Kernel: Virtual Paging

From TechPubs Wiki

Revision as of 23:55, 9 January 2026 by Raion (talk | contribs)
(diff) ← Older revision | Latest revision (diff) | Newer revision → (diff)

Overview

The IRIX kernel virtual memory subsystem manages physical page allocation, deallocation, and mapping for kernel use. It features a sophisticated free page list organized by cache color buckets with separate queues for clean/stale and associated/unassociated pages, support for large pages (contiguous allocation and coalescing), NUMA-aware node-specific freelists, cache coloring and VCE avoidance, and optimizations for direct-mapped (K0/K1) vs K2 addresses. Key characteristics:

pfdat_t structures track per-page metadata (flags, use count, hash chains, etc.). phead_t bucket arrays per node and page size manage free lists. Aggressive cache line reuse and coloring to minimize conflicts. Reservation system via memory pools to prevent deadlock. Special handling for R10000 speculation bug (lowmem separation). Poisoned page support for ECC/uncorrectable errors. Kernel stack pool for fast allocation.

The implementation prioritizes low-latency kernel allocation with careful TLB and cache management.

Key Functions

Core Allocation

kvpalloc / kvpalloc_node: Allocate virtual + physical pages (K2 + physical). kvalloc: Allocate only K2 virtual space. kpalloc / kpalloc_node: Map physical pages into existing K2 space. pagealloc / pagealloc_node / pagealloc_size: Core physical page allocator (single or large pages). contig_memalloc / kmem_contig_alloc: Physically contiguous allocation.

Deallocation

kvpfree / kvpffree: Free virtual + physical (handles K0/K1/K2). kvfree: Free only K2 virtual space. pagefree / pagefree_size: Return physical page to freelist (with coalescing). kmem_contig_free: Free contiguous block.

Large Page Support

lpage_alloc_contig_physmem: Allocate large contiguous block. lpage_free_contig_physmem: Free large block. lpage_coalesce: Background merging of adjacent free base pages. lpage_split: Break large page into smaller ones.

Special Cases

page_mapin / page_mapout: Temporary mapping for copy/zero. page_copy / page_zero: COW and fault-time zeroing (with BTE on SN0). page_discard / page_error_clean: Handle ECC/poisoned pages. kstack_alloc / kstack_free: Kernel stack page pool.
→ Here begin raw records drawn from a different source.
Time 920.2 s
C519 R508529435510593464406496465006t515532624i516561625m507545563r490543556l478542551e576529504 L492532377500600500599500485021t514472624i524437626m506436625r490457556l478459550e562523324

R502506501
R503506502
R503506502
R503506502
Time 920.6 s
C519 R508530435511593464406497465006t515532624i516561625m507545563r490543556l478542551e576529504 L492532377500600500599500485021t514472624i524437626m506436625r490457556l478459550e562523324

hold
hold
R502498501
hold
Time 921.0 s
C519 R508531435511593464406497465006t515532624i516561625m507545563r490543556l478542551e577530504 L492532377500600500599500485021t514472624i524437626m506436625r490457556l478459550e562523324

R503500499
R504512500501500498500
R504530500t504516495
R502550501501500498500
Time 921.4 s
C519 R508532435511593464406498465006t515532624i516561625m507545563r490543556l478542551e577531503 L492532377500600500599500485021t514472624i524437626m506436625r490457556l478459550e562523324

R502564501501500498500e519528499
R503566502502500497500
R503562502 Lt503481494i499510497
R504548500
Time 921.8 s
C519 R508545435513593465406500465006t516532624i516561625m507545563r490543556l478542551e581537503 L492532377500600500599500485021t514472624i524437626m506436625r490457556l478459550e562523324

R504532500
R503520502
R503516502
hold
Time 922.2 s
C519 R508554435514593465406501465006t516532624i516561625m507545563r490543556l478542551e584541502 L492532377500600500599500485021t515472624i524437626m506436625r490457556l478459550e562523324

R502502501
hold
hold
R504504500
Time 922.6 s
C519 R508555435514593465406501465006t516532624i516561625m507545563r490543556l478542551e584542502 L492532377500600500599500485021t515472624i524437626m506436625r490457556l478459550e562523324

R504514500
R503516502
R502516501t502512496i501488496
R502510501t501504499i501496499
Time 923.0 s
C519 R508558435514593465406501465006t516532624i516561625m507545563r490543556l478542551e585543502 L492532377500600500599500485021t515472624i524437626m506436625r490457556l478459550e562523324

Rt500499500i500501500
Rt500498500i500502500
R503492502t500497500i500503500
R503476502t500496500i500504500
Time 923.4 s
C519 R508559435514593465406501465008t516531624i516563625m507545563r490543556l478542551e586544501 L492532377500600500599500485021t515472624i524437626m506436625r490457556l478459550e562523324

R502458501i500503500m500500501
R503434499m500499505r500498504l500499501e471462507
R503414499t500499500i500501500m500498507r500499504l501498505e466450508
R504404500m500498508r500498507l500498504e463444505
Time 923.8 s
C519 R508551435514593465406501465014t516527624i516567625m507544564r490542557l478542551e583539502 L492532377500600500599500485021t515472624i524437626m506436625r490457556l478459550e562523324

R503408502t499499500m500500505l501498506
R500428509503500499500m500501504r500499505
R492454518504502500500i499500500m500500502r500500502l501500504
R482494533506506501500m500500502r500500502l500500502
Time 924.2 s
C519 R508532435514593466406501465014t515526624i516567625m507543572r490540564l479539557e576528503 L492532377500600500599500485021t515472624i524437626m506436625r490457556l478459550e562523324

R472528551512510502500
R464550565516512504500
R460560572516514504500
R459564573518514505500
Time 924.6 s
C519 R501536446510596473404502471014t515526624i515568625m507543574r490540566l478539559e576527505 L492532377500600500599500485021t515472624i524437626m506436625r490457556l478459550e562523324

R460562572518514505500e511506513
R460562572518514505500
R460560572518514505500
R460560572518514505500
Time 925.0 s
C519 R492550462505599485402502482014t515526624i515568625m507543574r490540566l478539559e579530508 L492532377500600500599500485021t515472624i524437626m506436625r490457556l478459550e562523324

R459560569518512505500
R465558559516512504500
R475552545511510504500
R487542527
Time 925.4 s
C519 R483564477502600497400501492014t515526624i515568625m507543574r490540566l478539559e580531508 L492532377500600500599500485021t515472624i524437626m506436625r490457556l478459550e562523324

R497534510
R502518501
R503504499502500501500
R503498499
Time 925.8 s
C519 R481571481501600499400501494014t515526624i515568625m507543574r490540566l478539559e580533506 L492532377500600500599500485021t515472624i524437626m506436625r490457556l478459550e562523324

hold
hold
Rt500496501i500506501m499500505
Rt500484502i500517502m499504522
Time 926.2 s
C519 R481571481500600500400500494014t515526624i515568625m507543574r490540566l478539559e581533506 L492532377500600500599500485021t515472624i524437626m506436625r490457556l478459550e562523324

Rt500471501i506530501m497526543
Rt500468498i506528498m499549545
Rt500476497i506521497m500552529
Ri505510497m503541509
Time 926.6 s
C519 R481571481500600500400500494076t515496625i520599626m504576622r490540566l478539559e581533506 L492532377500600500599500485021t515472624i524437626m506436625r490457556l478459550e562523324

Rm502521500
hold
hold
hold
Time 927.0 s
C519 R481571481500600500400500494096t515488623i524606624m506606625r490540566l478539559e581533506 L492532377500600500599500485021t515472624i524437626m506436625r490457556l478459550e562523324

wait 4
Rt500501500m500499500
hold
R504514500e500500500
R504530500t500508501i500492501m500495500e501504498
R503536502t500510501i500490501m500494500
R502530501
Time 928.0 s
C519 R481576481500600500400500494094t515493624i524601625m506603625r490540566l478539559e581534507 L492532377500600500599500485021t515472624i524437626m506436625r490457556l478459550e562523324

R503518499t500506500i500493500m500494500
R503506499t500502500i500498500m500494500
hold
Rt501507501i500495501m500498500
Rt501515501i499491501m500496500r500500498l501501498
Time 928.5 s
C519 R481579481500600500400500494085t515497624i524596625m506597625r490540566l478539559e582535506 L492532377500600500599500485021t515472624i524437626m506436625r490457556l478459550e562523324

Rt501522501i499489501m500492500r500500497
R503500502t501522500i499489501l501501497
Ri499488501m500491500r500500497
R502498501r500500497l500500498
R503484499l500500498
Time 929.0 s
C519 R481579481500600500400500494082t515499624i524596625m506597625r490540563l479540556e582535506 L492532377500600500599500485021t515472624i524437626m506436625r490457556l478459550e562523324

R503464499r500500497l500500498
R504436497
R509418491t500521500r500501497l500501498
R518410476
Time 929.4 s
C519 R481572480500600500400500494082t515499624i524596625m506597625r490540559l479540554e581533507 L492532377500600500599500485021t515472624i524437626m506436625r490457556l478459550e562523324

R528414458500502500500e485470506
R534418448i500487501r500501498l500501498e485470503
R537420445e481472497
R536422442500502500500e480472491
Undocumented or IRIX-Specific Interfaces and Behaviors

Critical Structures (from pfdat.h, page.h, etc.)

pfd_t (page frame data): pf_flags: P_QUEUE, P_HASH, P_ANON, P_DONE, P_WAIT, P_DIRTY, P_DUMP, P_BULKDATA, P_ERROR, P_HWBAD, etc. pf_use: Reference count. pf_next/prev: Free list links. pf_hchain: Hash chain. pf_tag: Vnode or anon handle. pf_pageno: File offset.

phead_t (per-color bucket): ph_count: Number of pages. ph_list[PH_NLISTS]: CLEAN/STALE, ASSOC/NOASSOC (and POISONOUS on NUMA).

Node-specific: pg_free_t per node: freelists, phead arrays, rotors, counters.


Free List Organization

Per-node, per-page-size phead arrays. Cache color bucketed (pheadmask). Separate lists: CLEAN/STALE × ASSOC/NOASSOC (plus POISONOUS). Rotor for round-robin uncached allocation.

NUMA and Migration

Node-local freelists. Round-robin or radial search fallback. Poisoned page handling (directory clearing, discard queues).

R10000 Speculation Workaround

Low memory (<256MB) separated. Special sxbrk variants (low/high memory). Kernel reference tracking (krpf) for DMA safety.

Cache and TLB Optimizations

Direct K0/K1 preferred when possible. VCE avoidance via color validation. Stale → clean promotion with selective cache flush.

Similarities to illumos and BSD Kernel Implementations

illumos (Solaris-derived) Strong similarity:

Page freelist with hash buckets and color awareness. kmem allocator for kernel objects (zones similar to IRIX zones). Contiguous allocation via vmem. Page daemon (vhand equivalent). NUMA support evolved differently (resource pools).

Porting: illumos kmem/page subsystem closest; lacks exact phead coloring and large-page coalescing. BSD (FreeBSD) More divergent:

Simple page queues (free, cache, etc.). UMA/kmem for slabs, vm_page for physical. Contiguous via contigmalloc. No per-color buckets or large-page splitting.

Porting: BSD simpler; lacks IRIX's sophisticated coloring, NUMA freelists, and coalescing. Overall, IRIX VM is classic SVR4 with heavy MIPS/NUMA/R10000 optimizations. illumos provides nearest modern analog; BSD too simplified for direct mapping. For replication: preserve pfdat flags, phead structure, node freelists, and coalescing logic.